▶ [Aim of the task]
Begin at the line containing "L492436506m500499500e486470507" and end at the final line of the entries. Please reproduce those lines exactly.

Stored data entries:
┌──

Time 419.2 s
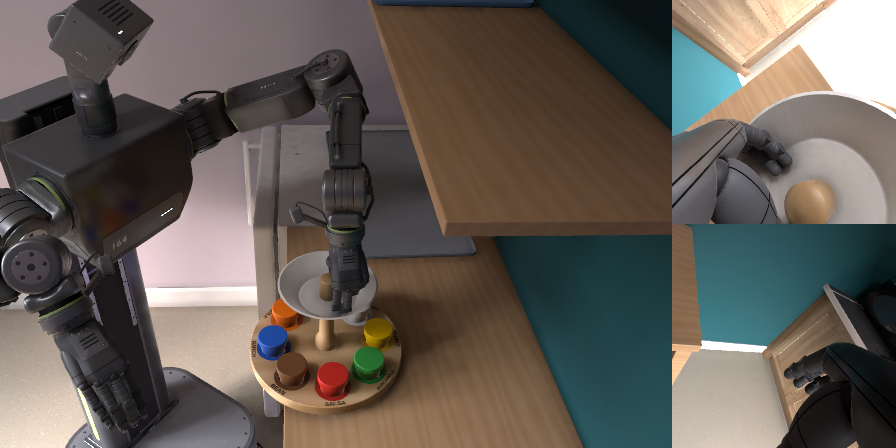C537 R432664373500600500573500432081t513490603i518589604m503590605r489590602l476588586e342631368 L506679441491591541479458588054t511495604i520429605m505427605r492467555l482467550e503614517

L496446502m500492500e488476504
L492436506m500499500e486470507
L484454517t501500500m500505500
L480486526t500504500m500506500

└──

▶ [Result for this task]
L492436506m500499500e486470507
L484454517t501500500m500505500
L480486526t500504500m500506500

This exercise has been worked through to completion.